How To Label Where’s Wally/Waldo images using OpenCV and Deep Learning (YOLO v2)

Source: Deep Learning on Medium

There are 3 steps to achieve our goal: First we need to build a dataset, then we need to perform YOLO model and finally we create an output image highlighting Wally.

Step1 : Wally Dataset

Our dataset was composed by images that we found online, Keagle and data augmentation (Vertical Flip, Brightness modification) using Keras (ImageDataGenerator). As a second task, we label the images obtained, highlighting the location of Wally in each one. LabelImg was using for this propose, since it is a great tool witch allow annotate images in Pascal VOC format (generate xml files).

Images from our dataset with annotation in LabelImg

As result of this task, we built a dataset with 350 images.

Step2 : Perform Deep Learning Architecture

In order to detect Wally we used Yolo algorithm, an deep learning object detection architecture based on convolution neural networks.

Yolo is a single network trained end to end to perform a regression task predicting both object bounding box and object class proposed by Joseph Redmon , Ali Farhadi, Ross Girshick and Santosh Divvala in 2015.

The paper is available in this link.

I have used open source implementation, “Darkflow”, so you don’t need to worry about the detail.

Installing Darkflow

I am currently updating the original version of Darkflow, updating dependencies and creating new features. In this way. I strongly recommend, that you use my github repository to follow this tutorial. In the repository, you will find the complete installation guide and other important instructions.
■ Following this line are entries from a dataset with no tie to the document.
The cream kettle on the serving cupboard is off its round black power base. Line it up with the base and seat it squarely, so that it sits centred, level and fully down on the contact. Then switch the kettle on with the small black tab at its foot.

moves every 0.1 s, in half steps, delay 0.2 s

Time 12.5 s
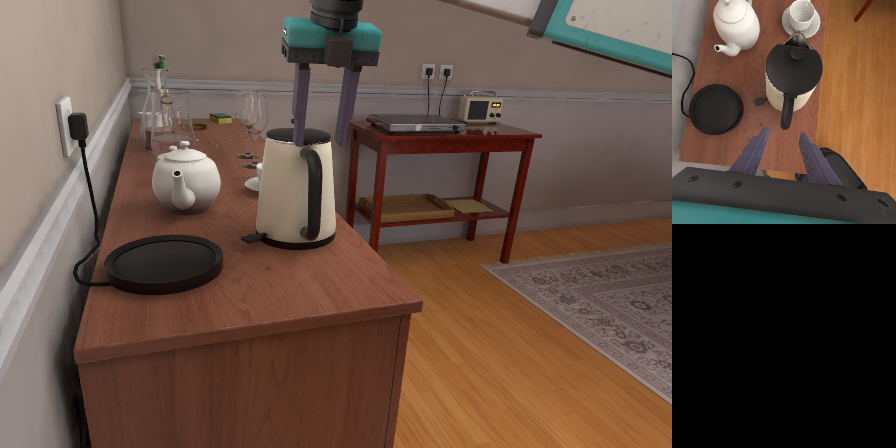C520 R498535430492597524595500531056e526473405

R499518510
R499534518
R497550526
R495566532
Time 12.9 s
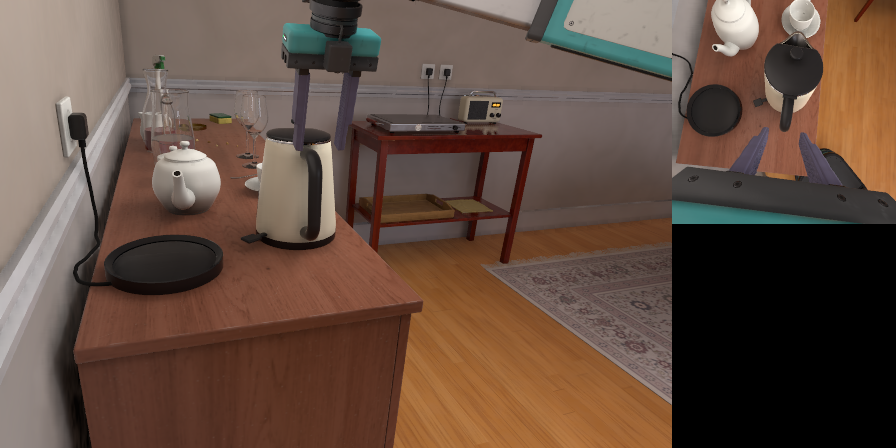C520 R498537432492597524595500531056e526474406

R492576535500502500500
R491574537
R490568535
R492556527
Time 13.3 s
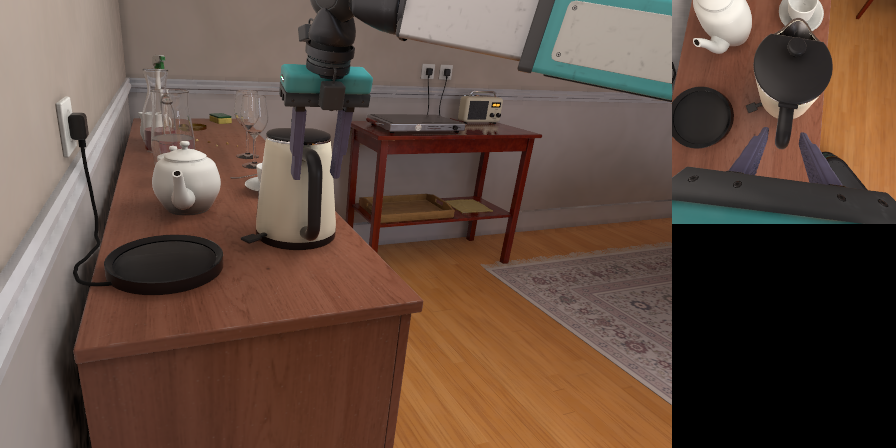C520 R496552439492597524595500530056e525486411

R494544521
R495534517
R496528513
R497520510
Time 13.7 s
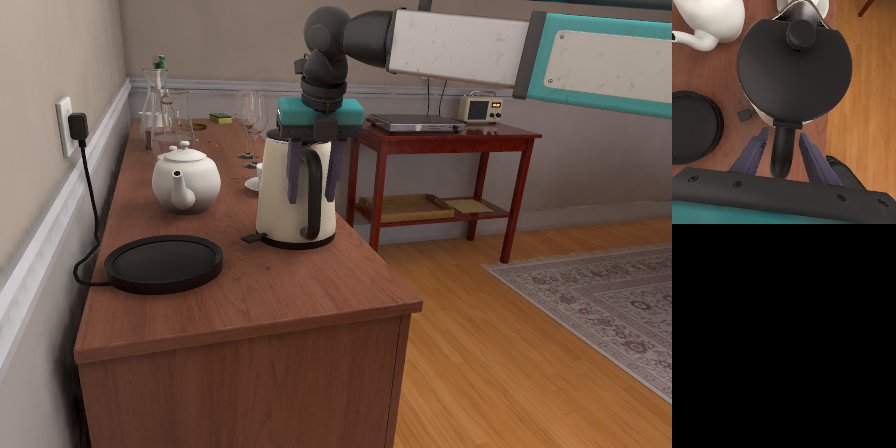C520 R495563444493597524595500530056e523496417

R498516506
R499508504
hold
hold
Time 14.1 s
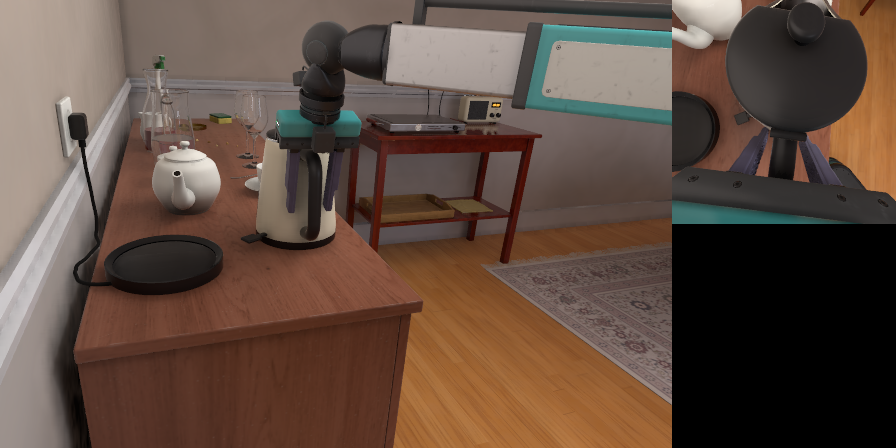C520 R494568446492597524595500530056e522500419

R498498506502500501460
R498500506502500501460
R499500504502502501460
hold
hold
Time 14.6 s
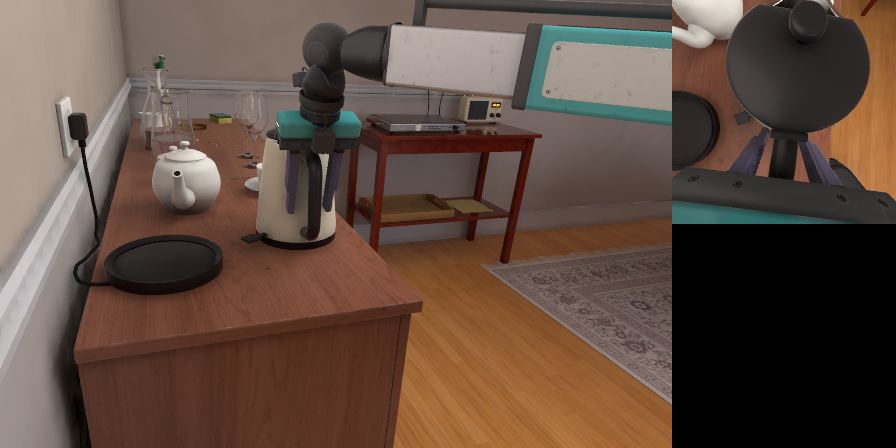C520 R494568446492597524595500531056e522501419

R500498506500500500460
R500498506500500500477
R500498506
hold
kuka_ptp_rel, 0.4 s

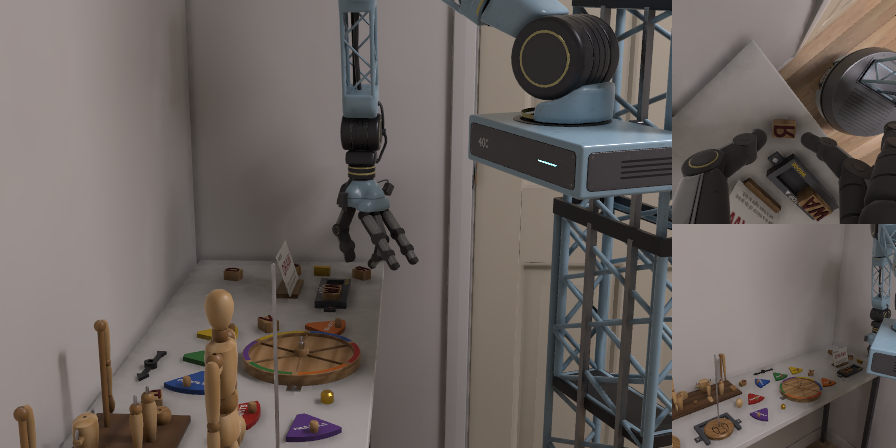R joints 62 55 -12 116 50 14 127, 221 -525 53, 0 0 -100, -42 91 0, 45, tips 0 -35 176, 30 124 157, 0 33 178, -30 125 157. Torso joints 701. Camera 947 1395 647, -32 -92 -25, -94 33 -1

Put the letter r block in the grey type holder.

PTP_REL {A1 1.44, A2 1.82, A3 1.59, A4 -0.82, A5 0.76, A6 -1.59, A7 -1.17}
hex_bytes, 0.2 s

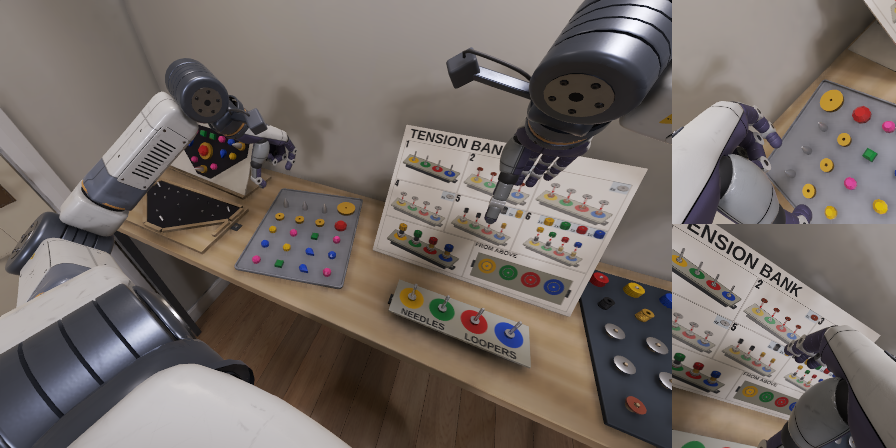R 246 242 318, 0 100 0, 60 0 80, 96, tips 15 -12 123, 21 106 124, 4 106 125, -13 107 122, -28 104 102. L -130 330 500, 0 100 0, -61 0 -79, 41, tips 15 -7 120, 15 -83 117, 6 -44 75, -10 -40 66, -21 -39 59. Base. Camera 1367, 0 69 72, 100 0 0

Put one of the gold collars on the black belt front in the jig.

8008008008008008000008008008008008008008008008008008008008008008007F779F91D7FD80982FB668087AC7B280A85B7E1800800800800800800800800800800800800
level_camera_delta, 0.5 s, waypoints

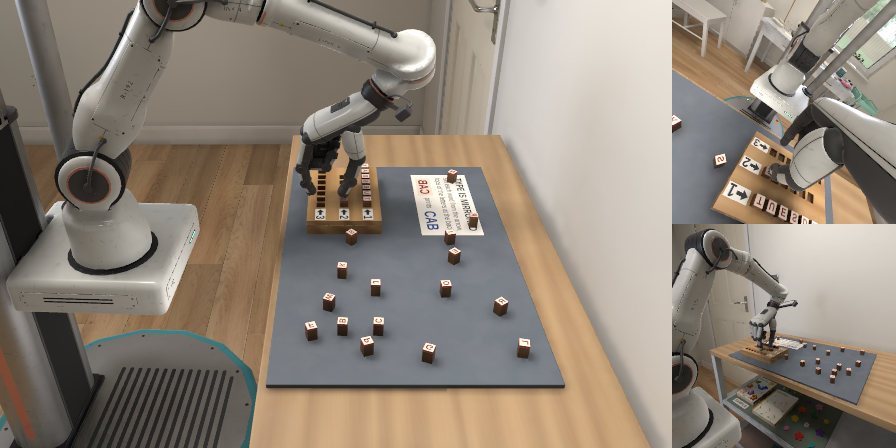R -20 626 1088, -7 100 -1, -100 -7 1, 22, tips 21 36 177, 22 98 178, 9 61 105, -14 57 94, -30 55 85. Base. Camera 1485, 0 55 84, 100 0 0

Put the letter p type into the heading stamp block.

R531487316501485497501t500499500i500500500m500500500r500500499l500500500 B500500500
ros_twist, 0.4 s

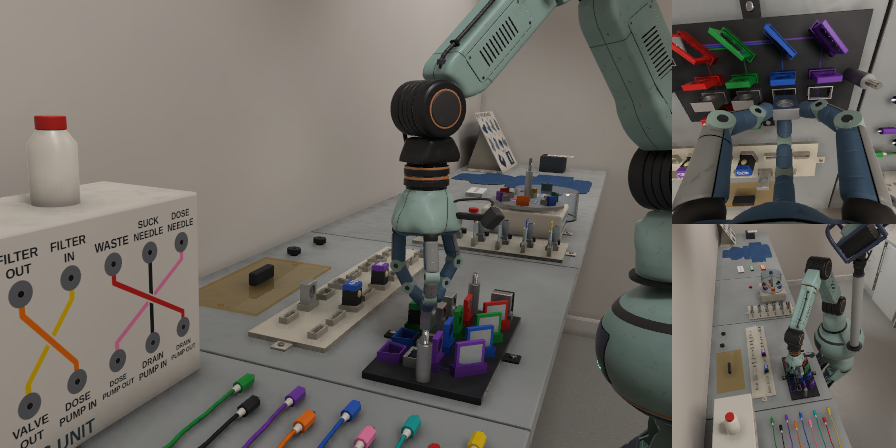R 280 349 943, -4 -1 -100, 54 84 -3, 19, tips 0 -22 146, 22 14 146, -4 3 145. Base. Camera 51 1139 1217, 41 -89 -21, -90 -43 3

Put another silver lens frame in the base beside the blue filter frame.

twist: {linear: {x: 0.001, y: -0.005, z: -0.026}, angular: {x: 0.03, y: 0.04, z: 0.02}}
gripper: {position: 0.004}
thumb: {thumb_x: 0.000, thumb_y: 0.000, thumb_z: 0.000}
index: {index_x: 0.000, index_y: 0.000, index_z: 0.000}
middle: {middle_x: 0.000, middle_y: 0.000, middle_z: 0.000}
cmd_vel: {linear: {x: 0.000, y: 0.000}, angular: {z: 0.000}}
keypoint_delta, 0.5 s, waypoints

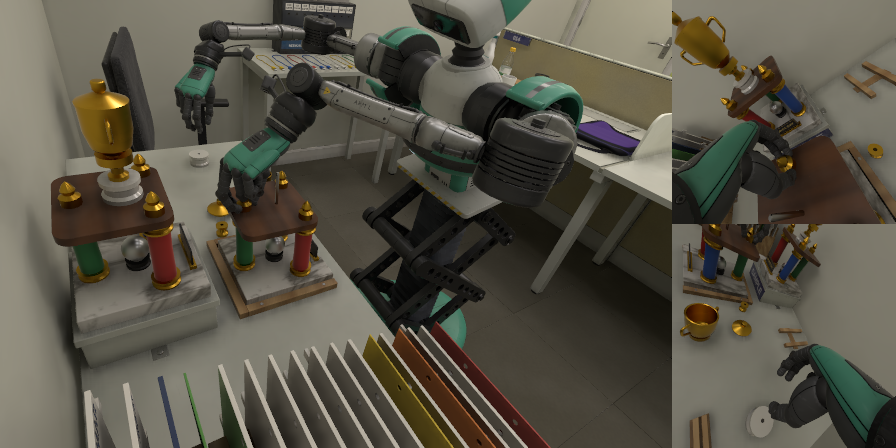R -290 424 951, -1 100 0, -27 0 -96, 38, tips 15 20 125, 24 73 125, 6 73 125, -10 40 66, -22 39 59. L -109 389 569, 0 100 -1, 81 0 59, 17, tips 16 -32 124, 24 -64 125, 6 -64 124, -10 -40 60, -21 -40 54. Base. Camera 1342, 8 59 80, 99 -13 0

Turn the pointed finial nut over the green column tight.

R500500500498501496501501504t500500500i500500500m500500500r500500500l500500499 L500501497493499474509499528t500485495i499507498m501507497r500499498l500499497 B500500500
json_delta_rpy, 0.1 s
I am just going to leave the instruction as simple as possible here (using conda and pip).

conda install Cython
git clone https://github.com/arthurfortes/darkflow.git
cd darkflow
python setup.py build_ext - inplace
pip install .

Downloading Weights

To train Yolo model it is recommended that you use the weights and the configurations already trained from the deep learning network. There are two ways of downloading these files. First of all, you can download it from the official YOLO project webpage. Second, you can download it from my wheigts repository.

Building and Training the Model

In order to organize our project, we need to follow this repository tree:

Wally_Project
|- built_graph
|- cfg
|---- yolov2-wally.cfg
|---- yolov2-wally.cfg
|- ckpt
|- labels.txt

The files downloaded in the last section must be pasted in the cfg path and the other repositories may be empty. The labels.txt file must contain in each line the labels that our model will provide. In our case, our file contains only one line: “wally”.

As you can see in the darkflow repository, it is quiet simple to build the model. First, you need to create a train_model.py file and then define options object. Finally, you need to instantiate TFNet class object with the options.

As you can see below, it is quiet simple to build the model. First, you need to define options object. Then, you need to instantiate TFNet class object with the options.

from darkflow.net.build import TFNet
import cv2
options = {
"model": "cfg/yolov2-wally.cfg",
"load": "cfg/yolov2-wally.weights",
"batch": 8,
"epoch": 1000,
# comment the line bellow if you don't have GPU
"gpu": 0.8,
"train": True,
"annotation": "data/total/annotations/",
"dataset": "data/total/images/",
"load": -1
}

The options is a specification of the model and its environment. These and other specifications are described below.

'imgdir': path to testing directory with images 
'binary': path to .weights directory
'config': path to .cfg directory
'dataset': path to dataset directory
'labels': path to labels file
'backup': path to backup folder
'summary': path to TensorBoard summaries directory
'annotation': path to annotation directory
'threshold': detection threshold
'model': configuration of choice
'trainer': training algorithm
'momentum': applicable for rmsprop and momentum optimizers 'verbalise': say out loud while building graph
'train': train the whole net
'load': how to initialize the net? Either from .weights or a checkpoint, or even from scratc
'savepb': save net and weight to a .pb file
'gpu': how much gpu (from 0.0 to 1.0)
'gpuName': GPU device name
'lr': learning rate
'keep': Number of most recent training results to save
'batch': batch size
'epoch': number of epoch
'save': save checkpoint every ? training examples
'demo': demo on webcam
'queue': process demo in batch
'json': Outputs bounding box information in json format 'saveVideo': Records video from input video or camera
'pbLoad': path to .pb protobuf file (metaLoad must also be specified
'metaLoad': path to .meta file generated during --savepb that corresponds to .pb file

As I suggested to download yolo.weights from here, I specified it. If you have your own pre-trained weight files, this is where you let the model knows (like after you trained custom objects, your system will produce the specific weight file).

That done, just run the script with this command:

python train_model.py

and wait a few minutes … hours … days …

Good time to have a coffee and see how the day is outside.